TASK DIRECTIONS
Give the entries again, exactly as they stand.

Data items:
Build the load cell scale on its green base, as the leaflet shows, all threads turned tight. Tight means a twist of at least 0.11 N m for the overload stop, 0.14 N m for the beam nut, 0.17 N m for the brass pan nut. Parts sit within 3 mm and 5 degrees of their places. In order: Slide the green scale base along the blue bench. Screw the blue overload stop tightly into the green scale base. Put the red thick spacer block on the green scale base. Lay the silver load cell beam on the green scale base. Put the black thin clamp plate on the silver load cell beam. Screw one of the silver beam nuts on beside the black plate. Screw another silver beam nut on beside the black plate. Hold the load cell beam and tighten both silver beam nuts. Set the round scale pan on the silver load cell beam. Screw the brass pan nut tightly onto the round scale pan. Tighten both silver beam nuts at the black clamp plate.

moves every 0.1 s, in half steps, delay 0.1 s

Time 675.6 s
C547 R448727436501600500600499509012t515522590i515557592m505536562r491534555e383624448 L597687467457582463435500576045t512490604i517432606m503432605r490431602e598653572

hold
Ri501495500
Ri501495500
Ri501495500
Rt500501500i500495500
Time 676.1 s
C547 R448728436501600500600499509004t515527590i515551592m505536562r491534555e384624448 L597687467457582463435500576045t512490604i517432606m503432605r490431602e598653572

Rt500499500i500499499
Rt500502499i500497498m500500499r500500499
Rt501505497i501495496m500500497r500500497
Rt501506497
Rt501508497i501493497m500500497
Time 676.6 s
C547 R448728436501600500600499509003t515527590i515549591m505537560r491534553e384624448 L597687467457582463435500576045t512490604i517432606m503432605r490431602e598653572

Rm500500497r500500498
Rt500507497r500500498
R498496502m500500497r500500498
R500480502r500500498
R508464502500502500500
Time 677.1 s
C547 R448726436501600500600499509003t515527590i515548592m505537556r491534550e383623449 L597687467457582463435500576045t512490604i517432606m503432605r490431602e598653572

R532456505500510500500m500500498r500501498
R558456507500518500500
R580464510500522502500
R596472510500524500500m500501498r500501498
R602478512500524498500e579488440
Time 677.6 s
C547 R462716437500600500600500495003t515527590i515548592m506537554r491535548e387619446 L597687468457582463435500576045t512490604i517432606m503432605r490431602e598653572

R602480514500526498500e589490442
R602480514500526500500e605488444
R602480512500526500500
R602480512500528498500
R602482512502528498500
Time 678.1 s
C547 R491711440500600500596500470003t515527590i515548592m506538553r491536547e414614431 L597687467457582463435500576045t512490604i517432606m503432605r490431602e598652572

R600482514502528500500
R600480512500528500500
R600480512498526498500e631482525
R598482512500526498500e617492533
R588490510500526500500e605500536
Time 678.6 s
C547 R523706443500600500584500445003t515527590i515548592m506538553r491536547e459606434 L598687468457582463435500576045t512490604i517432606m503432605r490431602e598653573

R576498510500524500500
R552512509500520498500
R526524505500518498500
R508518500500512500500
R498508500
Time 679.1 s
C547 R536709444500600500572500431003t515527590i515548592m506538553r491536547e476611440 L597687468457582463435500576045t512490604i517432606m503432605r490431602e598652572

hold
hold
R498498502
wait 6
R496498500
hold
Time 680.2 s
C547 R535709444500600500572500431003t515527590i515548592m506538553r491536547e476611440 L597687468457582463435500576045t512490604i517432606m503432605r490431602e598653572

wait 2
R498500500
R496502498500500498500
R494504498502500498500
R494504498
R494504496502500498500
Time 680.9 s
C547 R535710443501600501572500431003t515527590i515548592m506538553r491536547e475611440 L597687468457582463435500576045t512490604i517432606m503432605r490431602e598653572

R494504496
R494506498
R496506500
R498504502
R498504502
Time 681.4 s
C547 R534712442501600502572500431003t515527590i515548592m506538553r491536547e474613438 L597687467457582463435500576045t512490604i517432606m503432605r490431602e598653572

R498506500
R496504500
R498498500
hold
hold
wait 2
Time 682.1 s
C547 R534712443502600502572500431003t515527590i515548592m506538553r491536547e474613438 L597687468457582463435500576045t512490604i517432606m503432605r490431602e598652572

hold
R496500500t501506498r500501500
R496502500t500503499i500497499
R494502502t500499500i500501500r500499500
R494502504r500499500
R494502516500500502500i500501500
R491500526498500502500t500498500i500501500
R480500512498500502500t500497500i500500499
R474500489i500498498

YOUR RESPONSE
Build the load cell scale on its green base, as the leaflet shows, all threads turned tight. Tight means a twist of at least 0.11 N m for the overload stop, 0.14 N m for the beam nut, 0.17 N m for the brass pan nut. Parts sit within 3 mm and 5 degrees of their places. In order: Slide the green scale base along the blue bench. Screw the blue overload stop tightly into the green scale base. Put the red thick spacer block on the green scale base. Lay the silver load cell beam on the green scale base. Put the black thin clamp plate on the silver load cell beam. Screw one of the silver beam nuts on beside the black plate. Screw another silver beam nut on beside the black plate. Hold the load cell beam and tighten both silver beam nuts. Set the round scale pan on the silver load cell beam. Screw the brass pan nut tightly onto the round scale pan. Tighten both silver beam nuts at the black clamp plate.

moves every 0.1 s, in half steps, delay 0.1 s

Time 675.6 s
C547 R448727436501600500600499509012t515522590i515557592m505536562r491534555e383624448 L597687467457582463435500576045t512490604i517432606m503432605r490431602e598653572

hold
Ri501495500
Ri501495500
Ri501495500
Rt500501500i500495500
Time 676.1 s
C547 R448728436501600500600499509004t515527590i515551592m505536562r491534555e384624448 L597687467457582463435500576045t512490604i517432606m503432605r490431602e598653572

Rt500499500i500499499
Rt500502499i500497498m500500499r500500499
Rt501505497i501495496m500500497r500500497
Rt501506497
Rt501508497i501493497m500500497
Time 676.6 s
C547 R448728436501600500600499509003t515527590i515549591m505537560r491534553e384624448 L597687467457582463435500576045t512490604i517432606m503432605r490431602e598653572

Rm500500497r500500498
Rt500507497r500500498
R498496502m500500497r500500498
R500480502r500500498
R508464502500502500500
Time 677.1 s
C547 R448726436501600500600499509003t515527590i515548592m505537556r491534550e383623449 L597687467457582463435500576045t512490604i517432606m503432605r490431602e598653572

R532456505500510500500m500500498r500501498
R558456507500518500500
R580464510500522502500
R596472510500524500500m500501498r500501498
R602478512500524498500e579488440
Time 677.6 s
C547 R462716437500600500600500495003t515527590i515548592m506537554r491535548e387619446 L597687468457582463435500576045t512490604i517432606m503432605r490431602e598653572

R602480514500526498500e589490442
R602480514500526500500e605488444
R602480512500526500500
R602480512500528498500
R602482512502528498500
Time 678.1 s
C547 R491711440500600500596500470003t515527590i515548592m506538553r491536547e414614431 L597687467457582463435500576045t512490604i517432606m503432605r490431602e598652572

R600482514502528500500
R600480512500528500500
R600480512498526498500e631482525
R598482512500526498500e617492533
R588490510500526500500e605500536
Time 678.6 s
C547 R523706443500600500584500445003t515527590i515548592m506538553r491536547e459606434 L598687468457582463435500576045t512490604i517432606m503432605r490431602e598653573

R576498510500524500500
R552512509500520498500
R526524505500518498500
R508518500500512500500
R498508500
Time 679.1 s
C547 R536709444500600500572500431003t515527590i515548592m506538553r491536547e476611440 L597687468457582463435500576045t512490604i517432606m503432605r490431602e598652572

hold
hold
R498498502
wait 6
R496498500
hold
Time 680.2 s
C547 R535709444500600500572500431003t515527590i515548592m506538553r491536547e476611440 L597687468457582463435500576045t512490604i517432606m503432605r490431602e598653572

wait 2
R498500500
R496502498500500498500
R494504498502500498500
R494504498
R494504496502500498500
Time 680.9 s
C547 R535710443501600501572500431003t515527590i515548592m506538553r491536547e475611440 L597687468457582463435500576045t512490604i517432606m503432605r490431602e598653572

R494504496
R494506498
R496506500
R498504502
R498504502
Time 681.4 s
C547 R534712442501600502572500431003t515527590i515548592m506538553r491536547e474613438 L597687467457582463435500576045t512490604i517432606m503432605r490431602e598653572

R498506500
R496504500
R498498500
hold
hold
wait 2
Time 682.1 s
C547 R534712443502600502572500431003t515527590i515548592m506538553r491536547e474613438 L597687468457582463435500576045t512490604i517432606m503432605r490431602e598652572

hold
R496500500t501506498r500501500
R496502500t500503499i500497499
R494502502t500499500i500501500r500499500
R494502504r500499500
R494502516500500502500i500501500
R491500526498500502500t500498500i500501500
R480500512498500502500t500497500i500500499
R474500489i500498498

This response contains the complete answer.